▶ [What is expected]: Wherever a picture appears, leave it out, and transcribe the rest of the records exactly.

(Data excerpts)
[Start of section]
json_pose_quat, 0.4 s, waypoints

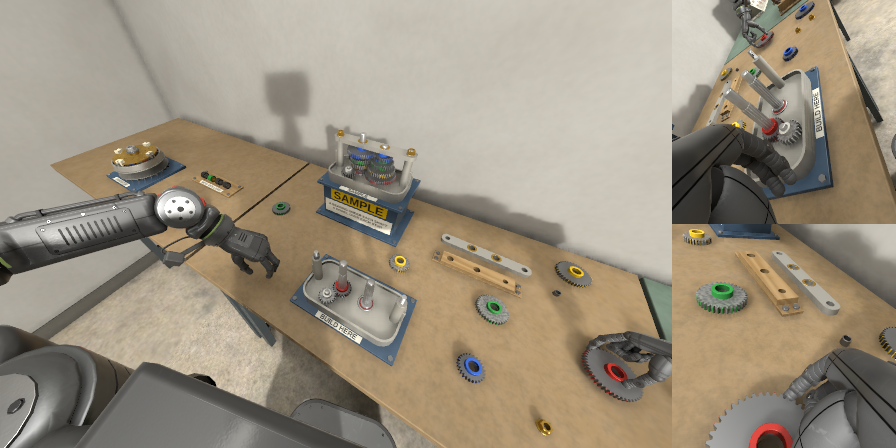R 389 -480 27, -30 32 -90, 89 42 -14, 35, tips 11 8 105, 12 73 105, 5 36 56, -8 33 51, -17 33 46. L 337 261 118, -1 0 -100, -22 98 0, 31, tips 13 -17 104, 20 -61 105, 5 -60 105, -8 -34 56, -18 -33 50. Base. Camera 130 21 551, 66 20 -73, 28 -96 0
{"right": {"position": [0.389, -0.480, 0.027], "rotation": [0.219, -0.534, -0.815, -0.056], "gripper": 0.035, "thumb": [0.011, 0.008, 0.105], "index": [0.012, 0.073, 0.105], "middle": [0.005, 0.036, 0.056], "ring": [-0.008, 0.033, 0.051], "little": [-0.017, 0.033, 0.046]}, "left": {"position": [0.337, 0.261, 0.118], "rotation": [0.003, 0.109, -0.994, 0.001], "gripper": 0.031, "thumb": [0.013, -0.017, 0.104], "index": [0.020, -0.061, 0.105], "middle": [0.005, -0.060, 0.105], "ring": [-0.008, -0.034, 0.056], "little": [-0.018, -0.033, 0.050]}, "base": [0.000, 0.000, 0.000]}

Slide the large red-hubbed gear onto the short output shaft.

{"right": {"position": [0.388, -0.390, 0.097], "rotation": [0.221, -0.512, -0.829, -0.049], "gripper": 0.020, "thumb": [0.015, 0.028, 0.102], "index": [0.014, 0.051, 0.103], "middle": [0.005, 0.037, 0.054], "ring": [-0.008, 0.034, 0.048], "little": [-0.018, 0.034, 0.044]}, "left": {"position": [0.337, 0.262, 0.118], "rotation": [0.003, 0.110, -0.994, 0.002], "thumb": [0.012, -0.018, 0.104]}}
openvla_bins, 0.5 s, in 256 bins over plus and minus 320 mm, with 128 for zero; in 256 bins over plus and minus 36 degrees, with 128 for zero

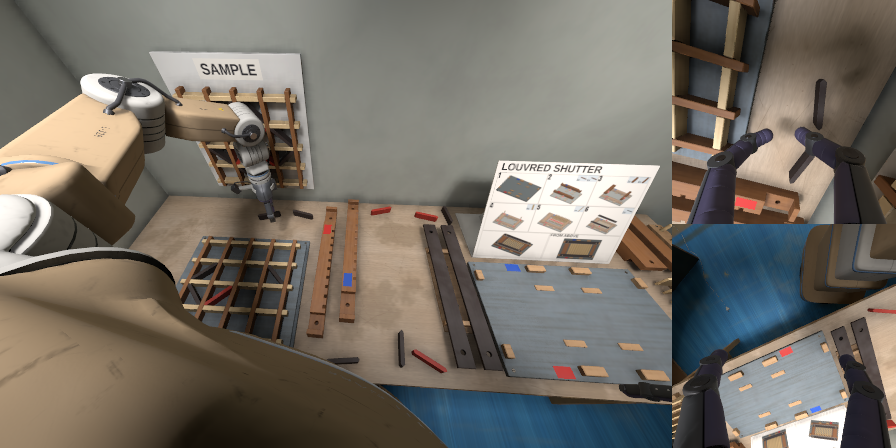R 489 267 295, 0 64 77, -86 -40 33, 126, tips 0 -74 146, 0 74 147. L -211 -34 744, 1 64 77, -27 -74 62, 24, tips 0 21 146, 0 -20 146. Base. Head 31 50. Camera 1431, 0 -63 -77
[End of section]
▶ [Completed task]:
json_pose_quat, 0.4 s, waypoints

R 389 -480 27, -30 32 -90, 89 42 -14, 35, tips 11 8 105, 12 73 105, 5 36 56, -8 33 51, -17 33 46. L 337 261 118, -1 0 -100, -22 98 0, 31, tips 13 -17 104, 20 -61 105, 5 -60 105, -8 -34 56, -18 -33 50. Base. Camera 130 21 551, 66 20 -73, 28 -96 0
{"right": {"position": [0.389, -0.480, 0.027], "rotation": [0.219, -0.534, -0.815, -0.056], "gripper": 0.035, "thumb": [0.011, 0.008, 0.105], "index": [0.012, 0.073, 0.105], "middle": [0.005, 0.036, 0.056], "ring": [-0.008, 0.033, 0.051], "little": [-0.017, 0.033, 0.046]}, "left": {"position": [0.337, 0.261, 0.118], "rotation": [0.003, 0.109, -0.994, 0.001], "gripper": 0.031, "thumb": [0.013, -0.017, 0.104], "index": [0.020, -0.061, 0.105], "middle": [0.005, -0.060, 0.105], "ring": [-0.008, -0.034, 0.056], "little": [-0.018, -0.033, 0.050]}, "base": [0.000, 0.000, 0.000]}

Slide the large red-hubbed gear onto the short output shaft.

{"right": {"position": [0.388, -0.390, 0.097], "rotation": [0.221, -0.512, -0.829, -0.049], "gripper": 0.020, "thumb": [0.015, 0.028, 0.102], "index": [0.014, 0.051, 0.103], "middle": [0.005, 0.037, 0.054], "ring": [-0.008, 0.034, 0.048], "little": [-0.018, 0.034, 0.044]}, "left": {"position": [0.337, 0.262, 0.118], "rotation": [0.003, 0.110, -0.994, 0.002], "thumb": [0.012, -0.018, 0.104]}}
openvla_bins, 0.5 s, in 256 bins over plus and minus 320 mm, with 128 for zero; in 256 bins over plus and minus 36 degrees, with 128 for zero

R 489 267 295, 0 64 77, -86 -40 33, 126, tips 0 -74 146, 0 74 147. L -211 -34 744, 1 64 77, -27 -74 62, 24, tips 0 21 146, 0 -20 146. Base. Head 31 50. Camera 1431, 0 -63 -77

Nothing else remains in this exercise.